How they once made beer
John Snyder of McGregor was 80 years old in 1933 when he told The Gazette how cave-refrigerated lager beer was made at the Klein and Hagensick breweries, where he’d worked as a young man.
“It was lager beer — 7 and 8 percent alcohol,” he said. “All beer was lager in those days. It had to be to keep.
“It was all made in the winter. Breweries didn’t run much in the summer. Most every town in this part of Iowa had a brewery. The beer wagons went around every day delivering to customers in town. They had a slanted trough on each side to hold the kegs.
“Breweries had to be kept very clean. If a speck of dirt got into the mash tub or kettle, the beer wouldn’t ferment. The men who cleaned and scrubbed the tubs wore wooden shoes.
“We had no machinery. Everything had to be done by hand. It was a long, slow business, and greatest care had to be taken.
“First thing, the barley — only the best was used — was put in the steep tubs with water and let stand 24 hours. The water was run off and the barley spread on the floor to sprout. It was turned every day.

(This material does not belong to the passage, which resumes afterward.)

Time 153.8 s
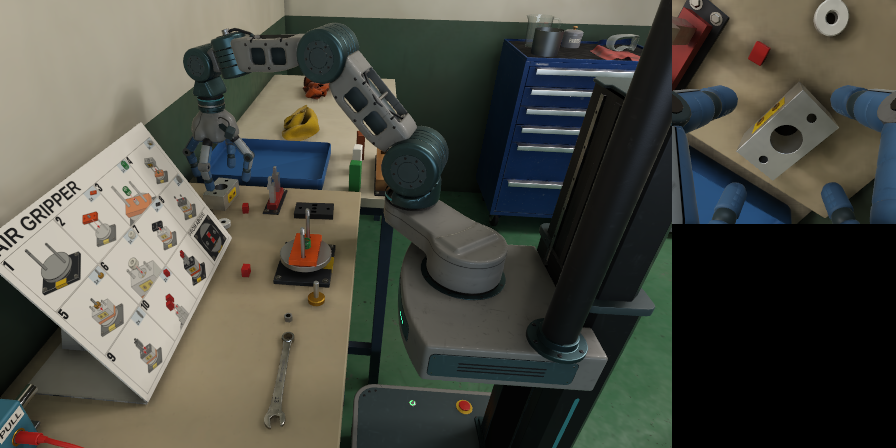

“When it sprouted about an inch, we put it over fires to dry, then ran it through a fanning mill, and after that through a roller to crack it.
“This malt then was turned to mash by a succession of soakings, boiling it over open fires and pounding it with wooden paddles. Yeast was added, and fermentation started.
“While fermentation was going on, there was the settling and skimming to be done. This we kept up until the beer was clear as water.
“Before it was run into the big casks, maple and basswood shavings were laid in the bottoms to catch any dirt which might have collected. After about six months had passed, the beer was considered aged enough to use. It was then ‘racked’ from the casks into kegs, and the kegs were rolled out of the caves and loaded on wagons for delivery.”